By Carol Pierson Holding

2356372732_b46a272377 Too bad for California. State voters passed the most ambitious climate bill in the country, AB32, which mandates emissions reductions to below 1990 levels—not up to Kyoto levels, but still the best in the U.S.—and also implements a cap and trade program for carbon emissions.

Voters then reinforced their support when they voted down a bill sponsored by two big oil refinery companies (check out their environmental ratings here — Tesoro and Valero). That bill would have disingenuously tied reducing emissions to employment, by delaying implementation until the state’s unemployment dropped to 5.5%...for four consecutive quarters. Voters could not have been more clear.

But the California Superior Court differed. Last month, San Francisco Judge Ernest Goldsmith ruled in favor of delaying the cap and trade portion of the bill. His rationale: that the California Air Resources Board violated state environmental law by failing to properly study alternatives such as a tax on emissions, a solution that is clearly economically and politically infeasible.

The irony is that the group that petitioned the court to delay cap and trade are environmental activists represented by The Center on Race, Poverty and the Environment.

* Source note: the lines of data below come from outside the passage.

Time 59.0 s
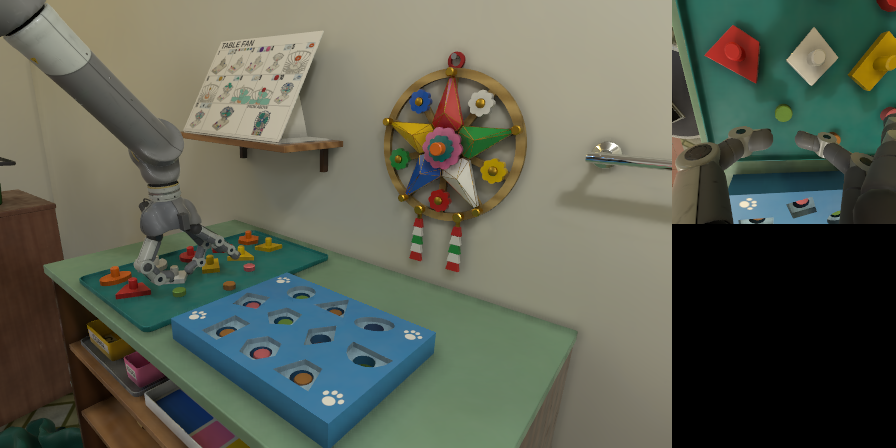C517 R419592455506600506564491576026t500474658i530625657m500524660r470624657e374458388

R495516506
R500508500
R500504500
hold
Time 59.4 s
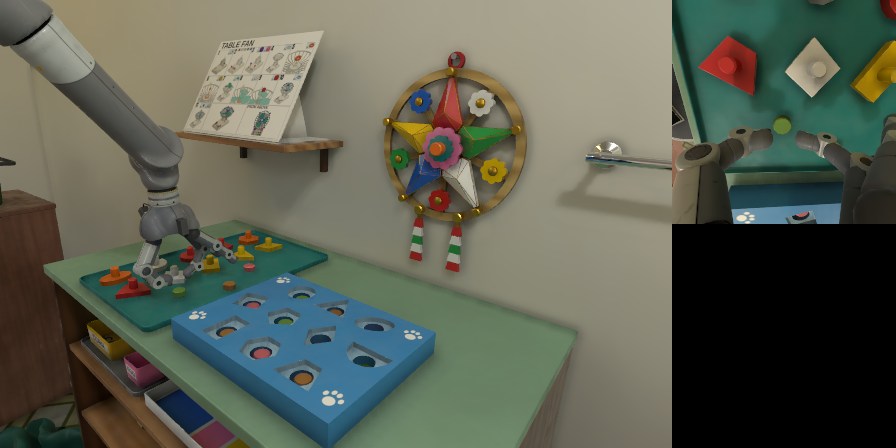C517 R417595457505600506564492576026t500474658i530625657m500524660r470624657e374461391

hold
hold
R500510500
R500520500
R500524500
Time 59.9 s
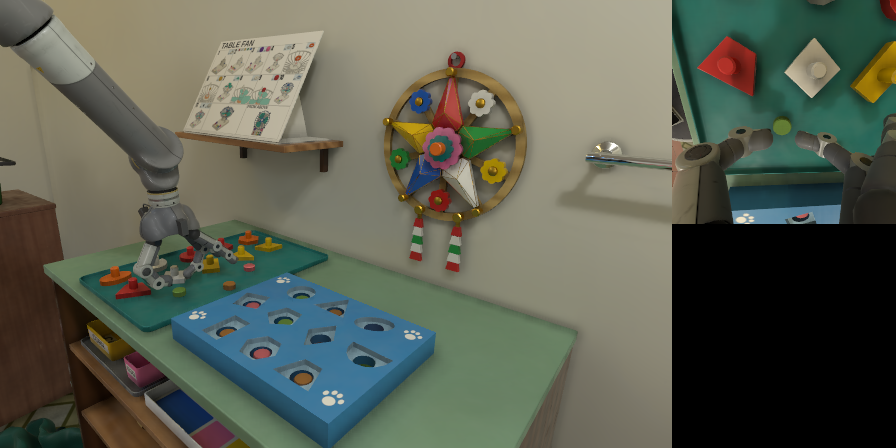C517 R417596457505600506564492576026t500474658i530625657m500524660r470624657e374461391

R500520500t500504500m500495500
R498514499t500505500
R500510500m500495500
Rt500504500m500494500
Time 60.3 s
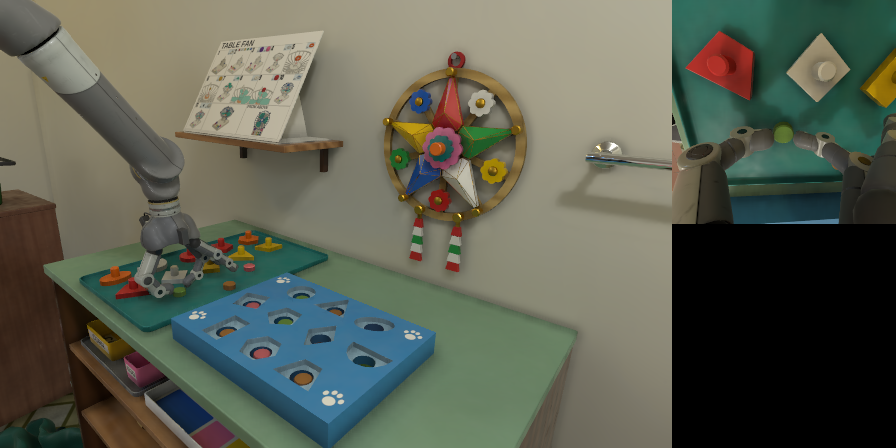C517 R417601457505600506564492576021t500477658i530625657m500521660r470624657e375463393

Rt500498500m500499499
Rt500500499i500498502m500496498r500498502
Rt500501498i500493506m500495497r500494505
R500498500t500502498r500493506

And I can see their argument: why not use this legislation to bring awareness to the disproportionately high levels of pollution in lower income neighborhoods? What I can’t see is why Judge Goldsmith is concurring. Or, for that matter, why anybody is against cap and trade.

I posed this question last night to a die-hard conservative capitalist who dismissed cap and trade as “collectivism,” which makes as much sense as his argument against climate change: “The scientists who support the idea are all making a living on research grants to prove it exists,” an idea he claims he picked up from the Wall Street Journal editorial pages. And you know those Journal readers, nothing will change their minds—not even the facts.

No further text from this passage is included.